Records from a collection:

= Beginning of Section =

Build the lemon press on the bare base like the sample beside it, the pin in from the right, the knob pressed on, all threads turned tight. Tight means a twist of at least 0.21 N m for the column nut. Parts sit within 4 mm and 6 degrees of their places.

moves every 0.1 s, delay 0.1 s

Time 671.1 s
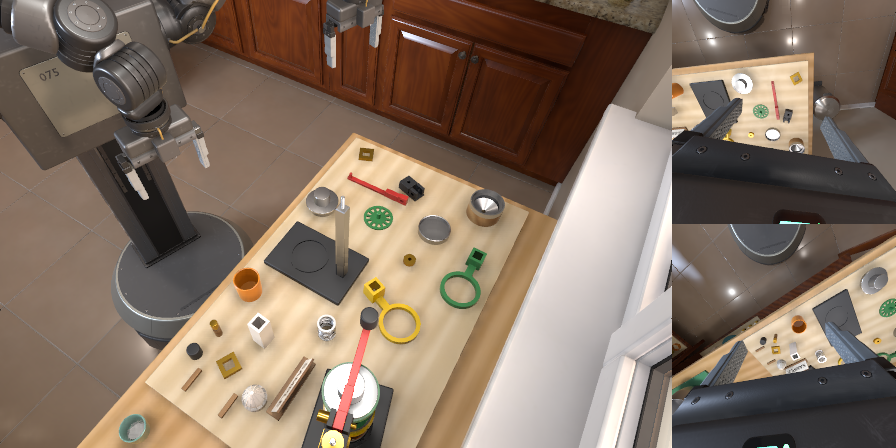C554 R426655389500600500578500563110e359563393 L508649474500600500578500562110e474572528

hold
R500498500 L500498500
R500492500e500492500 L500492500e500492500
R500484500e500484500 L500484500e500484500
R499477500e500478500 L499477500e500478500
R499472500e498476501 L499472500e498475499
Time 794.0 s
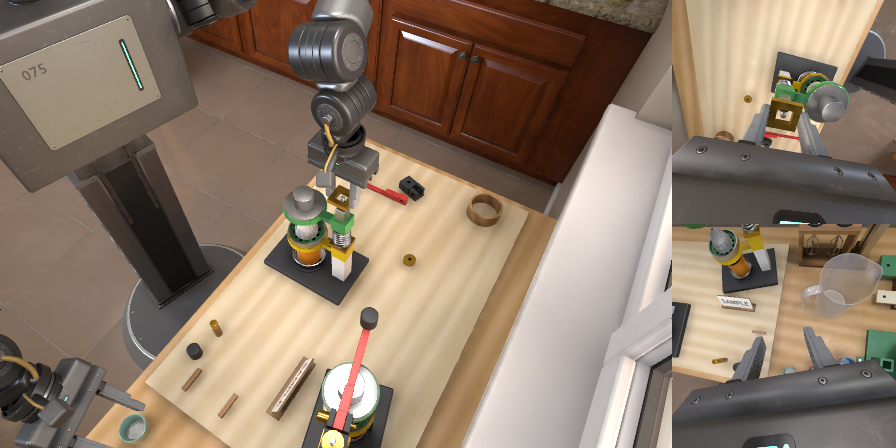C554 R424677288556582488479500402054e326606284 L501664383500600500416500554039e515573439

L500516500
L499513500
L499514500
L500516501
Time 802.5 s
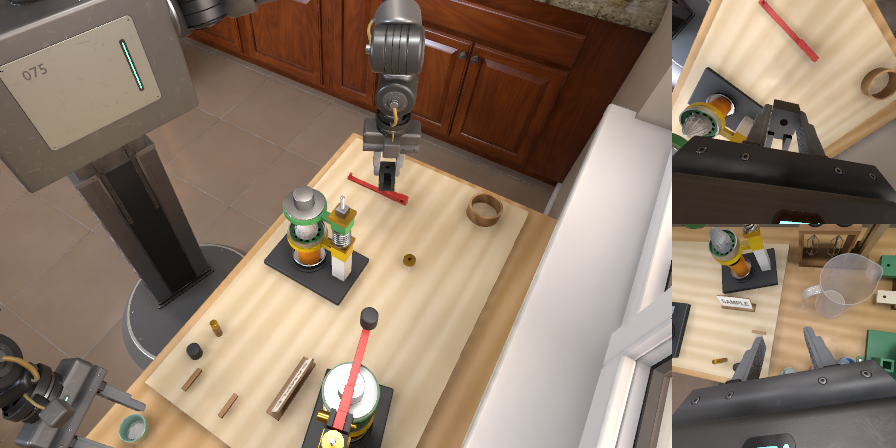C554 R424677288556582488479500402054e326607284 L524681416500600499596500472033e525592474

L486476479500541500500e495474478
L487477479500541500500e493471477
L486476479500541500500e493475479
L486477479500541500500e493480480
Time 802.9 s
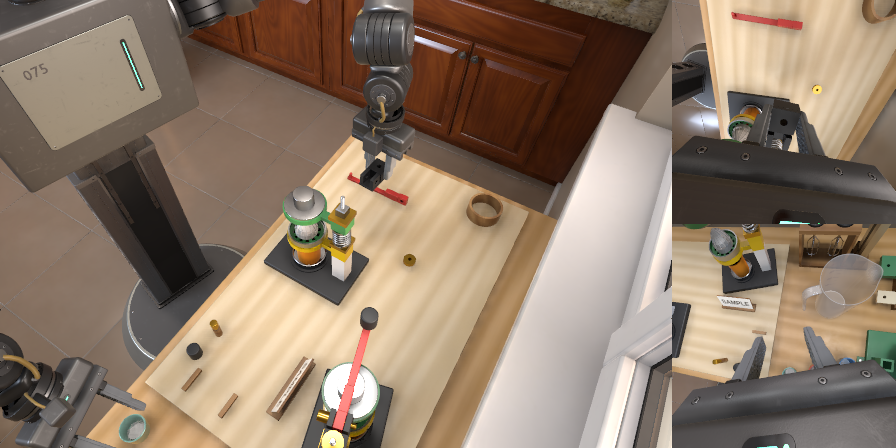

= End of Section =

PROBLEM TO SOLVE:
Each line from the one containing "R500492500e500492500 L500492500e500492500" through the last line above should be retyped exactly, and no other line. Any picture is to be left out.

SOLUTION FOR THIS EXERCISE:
R500492500e500492500 L500492500e500492500
R500484500e500484500 L500484500e500484500
R499477500e500478500 L499477500e500478500
R499472500e498476501 L499472500e498475499
Time 794.0 s
C554 R424677288556582488479500402054e326606284 L501664383500600500416500554039e515573439

L500516500
L499513500
L499514500
L500516501
Time 802.5 s
C554 R424677288556582488479500402054e326607284 L524681416500600499596500472033e525592474

L486476479500541500500e495474478
L487477479500541500500e493471477
L486476479500541500500e493475479
L486477479500541500500e493480480
Time 802.9 s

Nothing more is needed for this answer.